Arya only lasted about a day and a half. We ended up deciding we’d probably spell it Aria because Brendan has a problem with y’s in names. Which is utter nonsense and quite personally insulting. A better reason is that Aria is Italian for ‘melody’ and Brendan’s big into music, so that could have been the official, non-embarrassing explanation. In the end though, given the way Irish people would pronounce Aria, especially those who might be – let’s steer away from PC here – complete knackers, it would have ended up sounding like a drunken query rather than a name. (Are-ya. Are ya fookin jokin?)

Juno
I studied Classics in college, so I always thought it would be kind of cool to use something from one of the Greek or Roman epics. Athena was high on my list but Brendan was never convinced. We did agree on Juno though. She was the queen of the gods in Roman mythology. Can’t get much better than that.
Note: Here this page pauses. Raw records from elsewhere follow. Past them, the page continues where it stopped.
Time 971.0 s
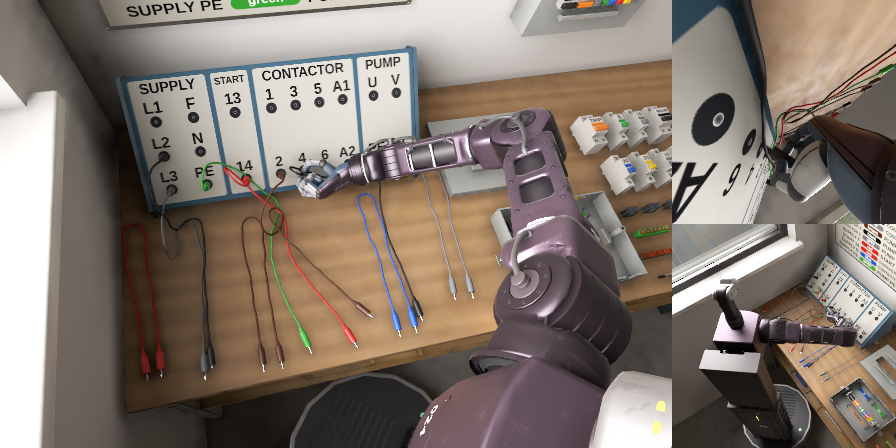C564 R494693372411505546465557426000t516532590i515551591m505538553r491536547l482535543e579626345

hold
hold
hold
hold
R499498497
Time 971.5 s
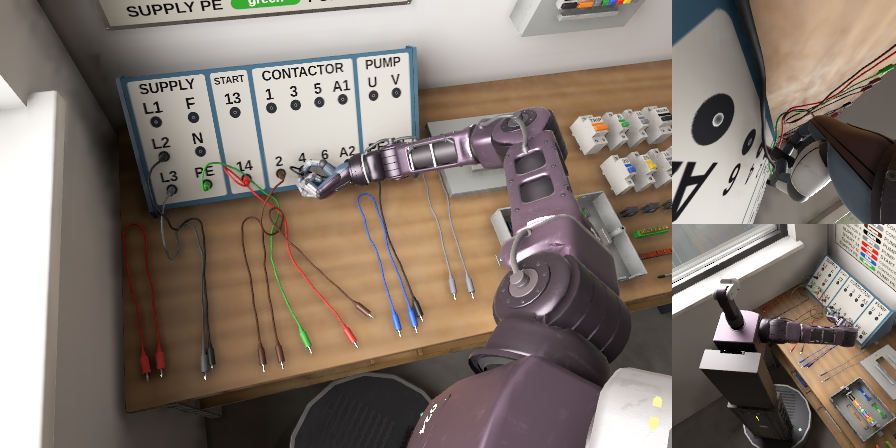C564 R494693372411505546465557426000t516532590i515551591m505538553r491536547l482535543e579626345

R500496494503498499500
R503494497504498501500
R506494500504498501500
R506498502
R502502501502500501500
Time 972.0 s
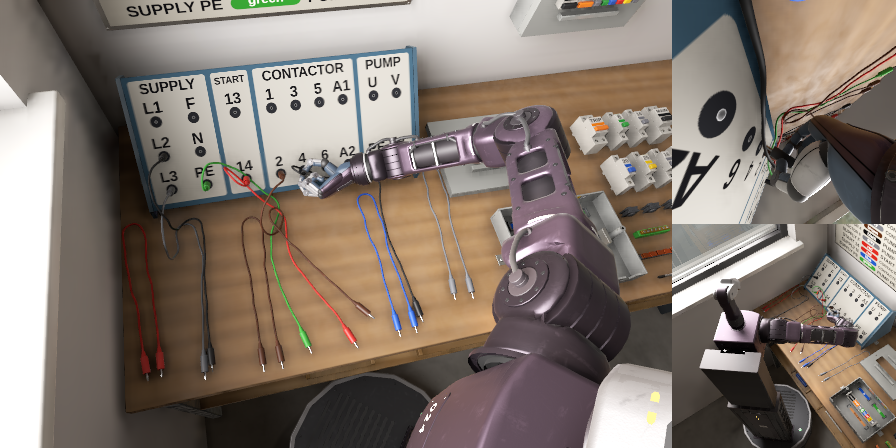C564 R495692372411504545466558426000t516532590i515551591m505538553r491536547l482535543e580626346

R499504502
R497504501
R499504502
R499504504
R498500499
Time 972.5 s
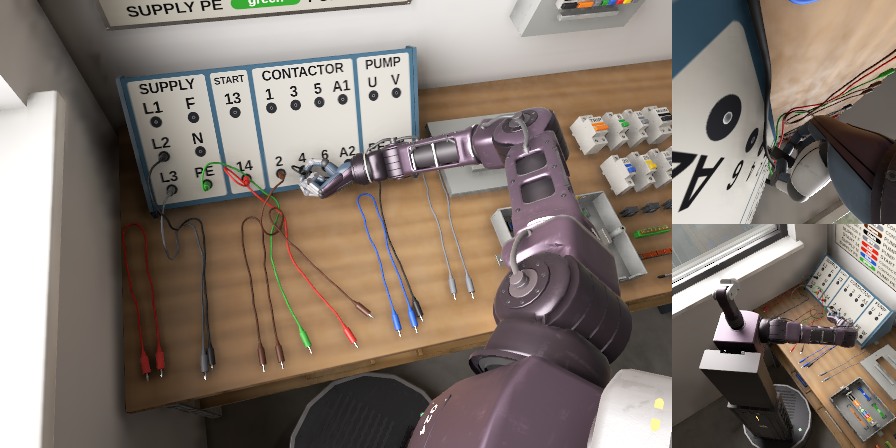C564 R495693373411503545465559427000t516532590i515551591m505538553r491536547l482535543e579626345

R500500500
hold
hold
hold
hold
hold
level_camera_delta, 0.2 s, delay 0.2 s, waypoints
The main sticking point was that I’d already chosen Jane (my Mum’s name) as a middle name and, let’s face it, Juno Jane does not sound right. It could be some sort of karate move. Plus she’d have to shorten it to JJ and wear a wide-brimmed hat.

Oh yeah, and of course there’s the film Juno. I love Juno. The film and the character. The problem is that you’d be forever stuck with the teenage pregnancy bit which is not quite so cool. And definitely not an association I want my daughter to make when she’s older. I’m sure we’ll have enough problems battling a teenager from South County Dublin without going near the idea of underage sex.

Amelie
NO, NOT LIKE THE FILM! Honestly, this really wasn’t the reason we chose it. Yes, it’s a good film. Ok, it’s a great film. Actually, it’s one of my favourite films. Yes, I did teach myself to play that little tune on the piano. And, admitedly, I have played that soundtrack quite a lot. Yes I played it when I was pregnant. And yeah, ok, I did imagine playing it to the actual Amelie. Ok, fine, I’m playing it right now. But no, that’s not why we chose it. I have a cousin called Amelie. Seriously! I always thought it was such a pretty name. It’s been filed away in the back of my head for years. Why are you looking at me like that? This is the truth! Ugh. No-one will ever believe me.